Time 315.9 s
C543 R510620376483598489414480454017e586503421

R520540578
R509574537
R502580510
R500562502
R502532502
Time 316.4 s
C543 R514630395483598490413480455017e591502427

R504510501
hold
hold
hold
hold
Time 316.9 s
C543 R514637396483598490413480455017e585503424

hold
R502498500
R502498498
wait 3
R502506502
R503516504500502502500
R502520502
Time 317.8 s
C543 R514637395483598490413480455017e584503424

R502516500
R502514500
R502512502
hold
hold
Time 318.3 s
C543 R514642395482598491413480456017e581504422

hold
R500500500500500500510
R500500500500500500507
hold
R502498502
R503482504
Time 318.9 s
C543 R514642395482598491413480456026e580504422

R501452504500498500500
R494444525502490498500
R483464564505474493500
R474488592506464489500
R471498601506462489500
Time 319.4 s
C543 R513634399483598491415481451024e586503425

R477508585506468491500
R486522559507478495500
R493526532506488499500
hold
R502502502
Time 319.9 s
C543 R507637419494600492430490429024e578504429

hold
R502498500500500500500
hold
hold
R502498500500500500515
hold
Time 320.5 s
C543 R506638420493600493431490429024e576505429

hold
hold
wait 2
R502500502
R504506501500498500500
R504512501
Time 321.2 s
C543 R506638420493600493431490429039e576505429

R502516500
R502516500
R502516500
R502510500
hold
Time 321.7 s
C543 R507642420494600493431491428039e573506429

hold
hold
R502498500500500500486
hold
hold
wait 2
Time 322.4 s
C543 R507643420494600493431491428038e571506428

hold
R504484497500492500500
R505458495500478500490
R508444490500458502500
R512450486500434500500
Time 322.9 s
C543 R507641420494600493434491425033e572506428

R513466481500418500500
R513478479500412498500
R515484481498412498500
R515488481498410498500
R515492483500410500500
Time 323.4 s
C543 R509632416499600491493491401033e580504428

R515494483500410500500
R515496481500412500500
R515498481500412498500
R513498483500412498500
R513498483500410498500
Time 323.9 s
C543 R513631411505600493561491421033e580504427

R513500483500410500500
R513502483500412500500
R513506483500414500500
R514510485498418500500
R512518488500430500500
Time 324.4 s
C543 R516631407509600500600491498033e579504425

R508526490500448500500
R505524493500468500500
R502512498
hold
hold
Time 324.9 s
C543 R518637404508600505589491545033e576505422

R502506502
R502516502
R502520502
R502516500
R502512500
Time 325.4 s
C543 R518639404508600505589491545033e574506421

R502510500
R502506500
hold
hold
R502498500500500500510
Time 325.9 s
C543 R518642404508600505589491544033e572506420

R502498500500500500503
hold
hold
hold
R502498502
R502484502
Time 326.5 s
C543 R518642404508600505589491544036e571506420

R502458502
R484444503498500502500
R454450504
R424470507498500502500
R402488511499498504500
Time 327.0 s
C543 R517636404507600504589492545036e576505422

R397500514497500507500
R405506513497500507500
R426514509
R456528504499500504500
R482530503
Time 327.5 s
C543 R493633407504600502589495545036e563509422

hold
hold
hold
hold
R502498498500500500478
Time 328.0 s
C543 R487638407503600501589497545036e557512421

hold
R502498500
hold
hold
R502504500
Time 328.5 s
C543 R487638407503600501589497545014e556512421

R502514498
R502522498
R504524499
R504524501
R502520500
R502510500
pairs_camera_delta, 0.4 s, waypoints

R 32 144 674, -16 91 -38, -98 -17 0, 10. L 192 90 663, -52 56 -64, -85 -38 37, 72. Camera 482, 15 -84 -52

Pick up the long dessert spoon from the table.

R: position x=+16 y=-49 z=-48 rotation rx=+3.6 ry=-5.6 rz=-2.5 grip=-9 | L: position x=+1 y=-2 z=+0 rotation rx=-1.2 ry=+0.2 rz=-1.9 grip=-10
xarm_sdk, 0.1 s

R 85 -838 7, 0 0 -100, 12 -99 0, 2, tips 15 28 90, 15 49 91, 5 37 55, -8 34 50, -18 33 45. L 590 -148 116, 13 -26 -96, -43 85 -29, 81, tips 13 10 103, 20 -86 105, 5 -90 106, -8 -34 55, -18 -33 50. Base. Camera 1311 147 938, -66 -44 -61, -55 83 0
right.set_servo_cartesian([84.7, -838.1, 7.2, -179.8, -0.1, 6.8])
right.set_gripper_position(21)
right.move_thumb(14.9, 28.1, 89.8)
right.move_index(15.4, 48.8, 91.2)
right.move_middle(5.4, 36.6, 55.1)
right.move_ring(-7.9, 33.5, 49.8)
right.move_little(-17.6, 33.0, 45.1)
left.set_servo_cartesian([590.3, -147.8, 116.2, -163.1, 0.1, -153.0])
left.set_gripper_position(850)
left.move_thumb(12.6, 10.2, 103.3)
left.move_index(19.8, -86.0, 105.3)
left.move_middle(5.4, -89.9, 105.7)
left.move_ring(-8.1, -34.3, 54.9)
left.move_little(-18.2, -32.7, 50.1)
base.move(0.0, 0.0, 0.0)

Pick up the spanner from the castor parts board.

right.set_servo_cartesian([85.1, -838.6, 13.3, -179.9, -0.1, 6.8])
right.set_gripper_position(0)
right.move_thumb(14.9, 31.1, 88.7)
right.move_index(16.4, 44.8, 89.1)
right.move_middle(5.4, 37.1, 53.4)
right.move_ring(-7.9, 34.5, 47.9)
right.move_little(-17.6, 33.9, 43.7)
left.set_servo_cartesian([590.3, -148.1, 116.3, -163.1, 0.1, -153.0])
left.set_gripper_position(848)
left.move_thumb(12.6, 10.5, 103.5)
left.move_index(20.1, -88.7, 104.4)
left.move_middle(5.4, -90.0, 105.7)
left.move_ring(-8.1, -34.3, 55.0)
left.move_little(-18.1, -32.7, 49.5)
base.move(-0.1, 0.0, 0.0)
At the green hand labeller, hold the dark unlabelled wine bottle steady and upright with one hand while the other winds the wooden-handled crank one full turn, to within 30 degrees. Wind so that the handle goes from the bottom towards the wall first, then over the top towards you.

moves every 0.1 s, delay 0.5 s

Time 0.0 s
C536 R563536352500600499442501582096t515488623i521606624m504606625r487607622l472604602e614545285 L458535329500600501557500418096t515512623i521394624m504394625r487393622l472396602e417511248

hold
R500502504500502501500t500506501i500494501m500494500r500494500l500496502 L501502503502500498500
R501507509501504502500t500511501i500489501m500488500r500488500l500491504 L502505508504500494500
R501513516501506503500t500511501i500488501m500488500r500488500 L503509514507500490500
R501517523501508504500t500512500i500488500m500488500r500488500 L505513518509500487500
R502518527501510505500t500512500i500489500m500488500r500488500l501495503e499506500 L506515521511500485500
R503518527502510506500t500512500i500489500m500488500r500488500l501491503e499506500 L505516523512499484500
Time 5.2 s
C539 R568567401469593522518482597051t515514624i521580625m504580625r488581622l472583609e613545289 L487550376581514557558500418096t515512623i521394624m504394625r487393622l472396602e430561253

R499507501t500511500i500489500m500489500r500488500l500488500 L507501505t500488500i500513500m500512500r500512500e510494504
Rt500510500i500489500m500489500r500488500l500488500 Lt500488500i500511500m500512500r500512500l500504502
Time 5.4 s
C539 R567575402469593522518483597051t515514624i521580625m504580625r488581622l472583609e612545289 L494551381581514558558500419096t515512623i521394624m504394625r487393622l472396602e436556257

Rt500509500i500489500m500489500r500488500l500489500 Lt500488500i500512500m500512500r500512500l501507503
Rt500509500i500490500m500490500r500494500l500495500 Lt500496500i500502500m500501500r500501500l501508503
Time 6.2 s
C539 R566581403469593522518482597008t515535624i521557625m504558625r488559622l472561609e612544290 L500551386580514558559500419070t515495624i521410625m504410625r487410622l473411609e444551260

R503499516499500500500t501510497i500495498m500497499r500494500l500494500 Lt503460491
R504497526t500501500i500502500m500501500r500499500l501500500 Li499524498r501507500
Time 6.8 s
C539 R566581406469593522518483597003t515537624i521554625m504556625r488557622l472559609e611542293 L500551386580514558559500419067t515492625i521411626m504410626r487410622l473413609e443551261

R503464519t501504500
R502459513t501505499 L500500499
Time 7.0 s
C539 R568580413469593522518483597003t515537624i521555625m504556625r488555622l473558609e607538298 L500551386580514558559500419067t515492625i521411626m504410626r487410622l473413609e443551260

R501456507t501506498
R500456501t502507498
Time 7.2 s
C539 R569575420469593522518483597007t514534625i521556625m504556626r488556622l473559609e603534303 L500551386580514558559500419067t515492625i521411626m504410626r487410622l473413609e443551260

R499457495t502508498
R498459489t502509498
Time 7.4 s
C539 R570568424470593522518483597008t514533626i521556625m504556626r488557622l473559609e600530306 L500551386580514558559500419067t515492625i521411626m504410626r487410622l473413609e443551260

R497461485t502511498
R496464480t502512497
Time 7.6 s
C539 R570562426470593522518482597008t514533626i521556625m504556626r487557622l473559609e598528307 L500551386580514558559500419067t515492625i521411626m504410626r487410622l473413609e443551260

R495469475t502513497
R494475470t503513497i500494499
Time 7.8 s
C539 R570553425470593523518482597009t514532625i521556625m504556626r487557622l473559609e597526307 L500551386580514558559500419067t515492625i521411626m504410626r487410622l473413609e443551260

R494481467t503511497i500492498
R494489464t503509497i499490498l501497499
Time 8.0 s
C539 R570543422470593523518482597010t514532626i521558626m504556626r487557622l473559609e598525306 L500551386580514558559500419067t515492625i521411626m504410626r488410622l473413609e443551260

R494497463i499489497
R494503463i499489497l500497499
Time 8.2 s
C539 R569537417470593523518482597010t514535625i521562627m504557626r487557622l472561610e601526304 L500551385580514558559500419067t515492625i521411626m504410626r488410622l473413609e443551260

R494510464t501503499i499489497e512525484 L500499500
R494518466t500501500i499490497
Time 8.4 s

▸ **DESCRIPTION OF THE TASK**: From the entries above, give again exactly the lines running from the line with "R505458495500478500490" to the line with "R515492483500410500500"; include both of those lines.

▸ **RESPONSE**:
R505458495500478500490
R508444490500458502500
R512450486500434500500
Time 322.9 s
C543 R507641420494600493434491425033e572506428

R513466481500418500500
R513478479500412498500
R515484481498412498500
R515488481498410498500
R515492483500410500500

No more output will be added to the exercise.